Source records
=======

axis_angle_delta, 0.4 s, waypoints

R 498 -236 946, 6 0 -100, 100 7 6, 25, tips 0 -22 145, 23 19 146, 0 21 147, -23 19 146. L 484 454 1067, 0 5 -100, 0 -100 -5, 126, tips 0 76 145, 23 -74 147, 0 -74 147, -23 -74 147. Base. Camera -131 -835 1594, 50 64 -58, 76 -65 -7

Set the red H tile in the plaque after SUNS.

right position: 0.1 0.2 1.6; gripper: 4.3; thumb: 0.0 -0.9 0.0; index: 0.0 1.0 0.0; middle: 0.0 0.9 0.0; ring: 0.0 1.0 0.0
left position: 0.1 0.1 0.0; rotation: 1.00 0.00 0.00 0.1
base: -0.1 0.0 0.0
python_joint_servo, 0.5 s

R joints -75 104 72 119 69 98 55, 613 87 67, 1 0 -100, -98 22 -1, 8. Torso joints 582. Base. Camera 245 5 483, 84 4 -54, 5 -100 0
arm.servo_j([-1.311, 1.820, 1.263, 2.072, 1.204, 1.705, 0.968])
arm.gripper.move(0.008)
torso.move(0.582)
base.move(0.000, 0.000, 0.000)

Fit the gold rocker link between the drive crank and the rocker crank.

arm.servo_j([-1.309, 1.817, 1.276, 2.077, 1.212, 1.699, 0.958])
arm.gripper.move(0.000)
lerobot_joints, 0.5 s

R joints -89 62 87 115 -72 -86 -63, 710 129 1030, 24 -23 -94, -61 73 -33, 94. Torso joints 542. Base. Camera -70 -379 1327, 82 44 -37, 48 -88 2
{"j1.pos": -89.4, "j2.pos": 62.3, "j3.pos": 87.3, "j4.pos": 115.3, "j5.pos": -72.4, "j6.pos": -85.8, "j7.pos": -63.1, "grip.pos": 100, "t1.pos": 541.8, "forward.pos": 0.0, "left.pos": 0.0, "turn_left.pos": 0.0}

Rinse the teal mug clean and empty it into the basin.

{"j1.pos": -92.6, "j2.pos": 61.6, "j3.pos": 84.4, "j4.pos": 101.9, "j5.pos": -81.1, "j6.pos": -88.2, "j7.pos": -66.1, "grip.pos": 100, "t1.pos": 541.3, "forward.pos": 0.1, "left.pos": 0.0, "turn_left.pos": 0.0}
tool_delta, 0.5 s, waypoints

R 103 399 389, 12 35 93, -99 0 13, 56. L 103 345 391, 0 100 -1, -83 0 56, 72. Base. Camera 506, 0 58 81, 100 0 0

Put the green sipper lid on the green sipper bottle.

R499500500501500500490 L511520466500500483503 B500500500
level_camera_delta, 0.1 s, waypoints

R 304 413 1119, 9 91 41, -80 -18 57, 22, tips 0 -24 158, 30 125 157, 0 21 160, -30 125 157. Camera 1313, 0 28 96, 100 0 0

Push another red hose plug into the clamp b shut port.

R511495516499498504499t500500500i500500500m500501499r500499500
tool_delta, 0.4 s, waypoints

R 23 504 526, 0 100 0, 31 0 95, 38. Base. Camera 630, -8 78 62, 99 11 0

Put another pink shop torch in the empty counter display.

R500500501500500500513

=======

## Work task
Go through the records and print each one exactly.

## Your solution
axis_angle_delta, 0.4 s, waypoints

R 498 -236 946, 6 0 -100, 100 7 6, 25, tips 0 -22 145, 23 19 146, 0 21 147, -23 19 146. L 484 454 1067, 0 5 -100, 0 -100 -5, 126, tips 0 76 145, 23 -74 147, 0 -74 147, -23 -74 147. Base. Camera -131 -835 1594, 50 64 -58, 76 -65 -7

Set the red H tile in the plaque after SUNS.

right position: 0.1 0.2 1.6; gripper: 4.3; thumb: 0.0 -0.9 0.0; index: 0.0 1.0 0.0; middle: 0.0 0.9 0.0; ring: 0.0 1.0 0.0
left position: 0.1 0.1 0.0; rotation: 1.00 0.00 0.00 0.1
base: -0.1 0.0 0.0
python_joint_servo, 0.5 s

R joints -75 104 72 119 69 98 55, 613 87 67, 1 0 -100, -98 22 -1, 8. Torso joints 582. Base. Camera 245 5 483, 84 4 -54, 5 -100 0
arm.servo_j([-1.311, 1.820, 1.263, 2.072, 1.204, 1.705, 0.968])
arm.gripper.move(0.008)
torso.move(0.582)
base.move(0.000, 0.000, 0.000)

Fit the gold rocker link between the drive crank and the rocker crank.

arm.servo_j([-1.309, 1.817, 1.276, 2.077, 1.212, 1.699, 0.958])
arm.gripper.move(0.000)
lerobot_joints, 0.5 s

R joints -89 62 87 115 -72 -86 -63, 710 129 1030, 24 -23 -94, -61 73 -33, 94. Torso joints 542. Base. Camera -70 -379 1327, 82 44 -37, 48 -88 2
{"j1.pos": -89.4, "j2.pos": 62.3, "j3.pos": 87.3, "j4.pos": 115.3, "j5.pos": -72.4, "j6.pos": -85.8, "j7.pos": -63.1, "grip.pos": 100, "t1.pos": 541.8, "forward.pos": 0.0, "left.pos": 0.0, "turn_left.pos": 0.0}

Rinse the teal mug clean and empty it into the basin.

{"j1.pos": -92.6, "j2.pos": 61.6, "j3.pos": 84.4, "j4.pos": 101.9, "j5.pos": -81.1, "j6.pos": -88.2, "j7.pos": -66.1, "grip.pos": 100, "t1.pos": 541.3, "forward.pos": 0.1, "left.pos": 0.0, "turn_left.pos": 0.0}
tool_delta, 0.5 s, waypoints

R 103 399 389, 12 35 93, -99 0 13, 56. L 103 345 391, 0 100 -1, -83 0 56, 72. Base. Camera 506, 0 58 81, 100 0 0

Put the green sipper lid on the green sipper bottle.

R499500500501500500490 L511520466500500483503 B500500500
level_camera_delta, 0.1 s, waypoints

R 304 413 1119, 9 91 41, -80 -18 57, 22, tips 0 -24 158, 30 125 157, 0 21 160, -30 125 157. Camera 1313, 0 28 96, 100 0 0

Push another red hose plug into the clamp b shut port.

R511495516499498504499t500500500i500500500m500501499r500499500
tool_delta, 0.4 s, waypoints

R 23 504 526, 0 100 0, 31 0 95, 38. Base. Camera 630, -8 78 62, 99 11 0

Put another pink shop torch in the empty counter display.

R500500501500500500513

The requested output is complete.